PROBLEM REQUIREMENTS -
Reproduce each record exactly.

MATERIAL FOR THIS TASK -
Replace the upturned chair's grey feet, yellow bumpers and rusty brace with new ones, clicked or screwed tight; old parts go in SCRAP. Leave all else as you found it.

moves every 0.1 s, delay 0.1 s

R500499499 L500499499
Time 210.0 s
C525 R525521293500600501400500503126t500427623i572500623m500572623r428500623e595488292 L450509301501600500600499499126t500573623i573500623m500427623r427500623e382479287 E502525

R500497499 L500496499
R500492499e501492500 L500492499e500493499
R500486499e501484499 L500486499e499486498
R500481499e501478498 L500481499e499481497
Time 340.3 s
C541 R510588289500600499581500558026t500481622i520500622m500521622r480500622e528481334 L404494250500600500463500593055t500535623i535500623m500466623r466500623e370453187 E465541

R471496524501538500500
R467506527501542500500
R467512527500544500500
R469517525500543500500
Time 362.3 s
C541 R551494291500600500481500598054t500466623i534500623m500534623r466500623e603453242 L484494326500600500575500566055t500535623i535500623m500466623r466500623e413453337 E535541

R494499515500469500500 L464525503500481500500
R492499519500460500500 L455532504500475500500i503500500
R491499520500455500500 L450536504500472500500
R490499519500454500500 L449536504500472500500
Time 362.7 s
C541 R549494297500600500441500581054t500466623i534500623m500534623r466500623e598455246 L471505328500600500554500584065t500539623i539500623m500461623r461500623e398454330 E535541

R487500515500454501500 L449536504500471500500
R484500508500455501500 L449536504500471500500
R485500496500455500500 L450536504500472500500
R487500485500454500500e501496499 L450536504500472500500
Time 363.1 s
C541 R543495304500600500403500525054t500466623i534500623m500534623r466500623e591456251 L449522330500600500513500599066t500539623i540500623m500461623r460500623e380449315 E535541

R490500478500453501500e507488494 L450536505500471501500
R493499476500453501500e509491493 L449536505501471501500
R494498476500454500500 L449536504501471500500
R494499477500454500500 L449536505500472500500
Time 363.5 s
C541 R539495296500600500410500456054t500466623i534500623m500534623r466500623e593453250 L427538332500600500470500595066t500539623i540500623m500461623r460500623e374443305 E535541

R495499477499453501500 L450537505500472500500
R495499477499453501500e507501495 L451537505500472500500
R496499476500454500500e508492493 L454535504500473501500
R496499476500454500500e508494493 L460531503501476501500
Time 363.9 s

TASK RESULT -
Replace the upturned chair's grey feet, yellow bumpers and rusty brace with new ones, clicked or screwed tight; old parts go in SCRAP. Leave all else as you found it.

moves every 0.1 s, delay 0.1 s

R500499499 L500499499
Time 210.0 s
C525 R525521293500600501400500503126t500427623i572500623m500572623r428500623e595488292 L450509301501600500600499499126t500573623i573500623m500427623r427500623e382479287 E502525

R500497499 L500496499
R500492499e501492500 L500492499e500493499
R500486499e501484499 L500486499e499486498
R500481499e501478498 L500481499e499481497
Time 340.3 s
C541 R510588289500600499581500558026t500481622i520500622m500521622r480500622e528481334 L404494250500600500463500593055t500535623i535500623m500466623r466500623e370453187 E465541

R471496524501538500500
R467506527501542500500
R467512527500544500500
R469517525500543500500
Time 362.3 s
C541 R551494291500600500481500598054t500466623i534500623m500534623r466500623e603453242 L484494326500600500575500566055t500535623i535500623m500466623r466500623e413453337 E535541

R494499515500469500500 L464525503500481500500
R492499519500460500500 L455532504500475500500i503500500
R491499520500455500500 L450536504500472500500
R490499519500454500500 L449536504500472500500
Time 362.7 s
C541 R549494297500600500441500581054t500466623i534500623m500534623r466500623e598455246 L471505328500600500554500584065t500539623i539500623m500461623r461500623e398454330 E535541

R487500515500454501500 L449536504500471500500
R484500508500455501500 L449536504500471500500
R485500496500455500500 L450536504500472500500
R487500485500454500500e501496499 L450536504500472500500
Time 363.1 s
C541 R543495304500600500403500525054t500466623i534500623m500534623r466500623e591456251 L449522330500600500513500599066t500539623i540500623m500461623r460500623e380449315 E535541

R490500478500453501500e507488494 L450536505500471501500
R493499476500453501500e509491493 L449536505501471501500
R494498476500454500500 L449536504501471500500
R494499477500454500500 L449536505500472500500
Time 363.5 s
C541 R539495296500600500410500456054t500466623i534500623m500534623r466500623e593453250 L427538332500600500470500595066t500539623i540500623m500461623r460500623e374443305 E535541

R495499477499453501500 L450537505500472500500
R495499477499453501500e507501495 L451537505500472500500
R496499476500454500500e508492493 L454535504500473501500
R496499476500454500500e508494493 L460531503501476501500
Time 363.9 s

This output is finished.